Mówi się jednak, że Jarosz ma duze szanse zostać następcą Mariusza Wlazłego. Sam siatkarz nie chce na razie o tym myśleć. - Gram w Lidze Światowej, nabieram rutyny, staram się robić, co do mnie teraz należy. A to, co się dzieje wokół Mariusza i dyskusje, kto będzie jego następcą, to zupełnie inne sprawy, nad którymi się nie zastanawiam. Wolę, żeby to było poza mną - twierdzi młody zawodnik.

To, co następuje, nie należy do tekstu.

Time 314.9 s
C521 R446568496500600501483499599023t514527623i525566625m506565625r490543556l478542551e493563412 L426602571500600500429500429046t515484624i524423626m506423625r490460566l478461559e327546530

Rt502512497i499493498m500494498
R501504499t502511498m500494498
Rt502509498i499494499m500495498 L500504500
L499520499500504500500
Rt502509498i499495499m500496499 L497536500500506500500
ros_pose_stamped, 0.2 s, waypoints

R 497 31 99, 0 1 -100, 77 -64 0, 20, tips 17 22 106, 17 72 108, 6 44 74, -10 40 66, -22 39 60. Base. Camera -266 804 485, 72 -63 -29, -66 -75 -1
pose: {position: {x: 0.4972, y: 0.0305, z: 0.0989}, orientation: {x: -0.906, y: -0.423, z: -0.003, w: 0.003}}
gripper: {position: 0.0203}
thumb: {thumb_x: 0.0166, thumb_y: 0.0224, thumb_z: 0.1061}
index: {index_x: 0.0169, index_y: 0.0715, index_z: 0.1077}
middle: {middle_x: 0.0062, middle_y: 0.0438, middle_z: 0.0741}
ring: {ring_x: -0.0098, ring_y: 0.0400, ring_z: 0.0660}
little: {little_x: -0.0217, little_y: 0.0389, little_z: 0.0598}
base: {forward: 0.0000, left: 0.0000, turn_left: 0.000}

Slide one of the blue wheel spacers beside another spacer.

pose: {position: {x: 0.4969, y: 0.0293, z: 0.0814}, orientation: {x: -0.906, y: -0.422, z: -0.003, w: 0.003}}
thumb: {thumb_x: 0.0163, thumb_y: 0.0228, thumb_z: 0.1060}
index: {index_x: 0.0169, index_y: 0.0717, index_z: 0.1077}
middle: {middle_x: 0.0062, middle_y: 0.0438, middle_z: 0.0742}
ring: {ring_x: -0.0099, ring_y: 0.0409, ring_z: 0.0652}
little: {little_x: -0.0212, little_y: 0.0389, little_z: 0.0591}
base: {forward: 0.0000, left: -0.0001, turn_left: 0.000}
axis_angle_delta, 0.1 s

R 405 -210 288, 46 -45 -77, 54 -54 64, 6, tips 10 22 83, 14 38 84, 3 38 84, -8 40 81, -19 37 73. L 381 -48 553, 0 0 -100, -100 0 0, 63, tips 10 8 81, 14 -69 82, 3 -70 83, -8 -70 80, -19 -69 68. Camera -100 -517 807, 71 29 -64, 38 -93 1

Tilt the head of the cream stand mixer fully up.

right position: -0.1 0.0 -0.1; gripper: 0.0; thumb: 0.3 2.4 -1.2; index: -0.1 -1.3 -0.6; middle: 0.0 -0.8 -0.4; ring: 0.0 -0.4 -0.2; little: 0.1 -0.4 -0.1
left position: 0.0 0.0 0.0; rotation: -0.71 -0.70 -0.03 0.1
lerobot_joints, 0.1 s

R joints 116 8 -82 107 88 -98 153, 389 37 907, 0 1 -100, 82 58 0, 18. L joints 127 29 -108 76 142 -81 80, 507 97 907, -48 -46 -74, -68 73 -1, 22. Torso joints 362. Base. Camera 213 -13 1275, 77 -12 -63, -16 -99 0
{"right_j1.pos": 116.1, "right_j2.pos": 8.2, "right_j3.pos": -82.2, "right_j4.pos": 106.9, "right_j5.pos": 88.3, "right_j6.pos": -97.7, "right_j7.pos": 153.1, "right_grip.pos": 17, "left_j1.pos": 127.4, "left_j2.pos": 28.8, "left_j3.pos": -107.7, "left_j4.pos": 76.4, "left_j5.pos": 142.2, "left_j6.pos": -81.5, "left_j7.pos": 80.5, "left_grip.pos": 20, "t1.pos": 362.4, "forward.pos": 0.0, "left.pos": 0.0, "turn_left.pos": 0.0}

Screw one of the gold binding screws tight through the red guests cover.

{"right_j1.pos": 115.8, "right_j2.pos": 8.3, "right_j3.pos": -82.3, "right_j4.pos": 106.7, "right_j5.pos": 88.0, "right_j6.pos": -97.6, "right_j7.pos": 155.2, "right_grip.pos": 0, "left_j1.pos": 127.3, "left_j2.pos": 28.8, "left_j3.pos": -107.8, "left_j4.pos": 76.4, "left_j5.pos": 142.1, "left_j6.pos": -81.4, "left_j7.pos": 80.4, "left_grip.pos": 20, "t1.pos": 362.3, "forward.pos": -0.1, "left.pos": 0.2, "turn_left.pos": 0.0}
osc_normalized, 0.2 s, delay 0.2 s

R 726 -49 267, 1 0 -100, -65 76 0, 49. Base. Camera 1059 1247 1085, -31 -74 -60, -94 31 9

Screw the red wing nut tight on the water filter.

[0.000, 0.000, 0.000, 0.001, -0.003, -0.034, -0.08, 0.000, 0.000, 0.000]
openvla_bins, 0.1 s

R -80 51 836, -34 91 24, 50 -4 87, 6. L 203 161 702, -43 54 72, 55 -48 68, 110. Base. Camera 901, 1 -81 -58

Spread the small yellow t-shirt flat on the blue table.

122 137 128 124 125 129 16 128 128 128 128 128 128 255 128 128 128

Bardzo cenne są dla debiutantów wskazówki, jakie otrzymują po meczach. Dla Jakuba Jarosza ważne są sugestie ojca, Macieja Jarosza. - Czasami krytykuje, ale robi to w dobrej intencji, chcąc mnie wspierać, a nie dodatkowo stresować. Jeśli mecz był dobry, to pochwali, ale nawet jak poszło nieźle, zawsze wynajdzie jakieś wpadki. Odczuwam to tak, że próbuje mi przede wszystkim pomóc, poradzić, podtrzymać na duchu. Bo nigdy nie jest tak dobrze, by nie mogło być lepiej - kończy Jarosz junior.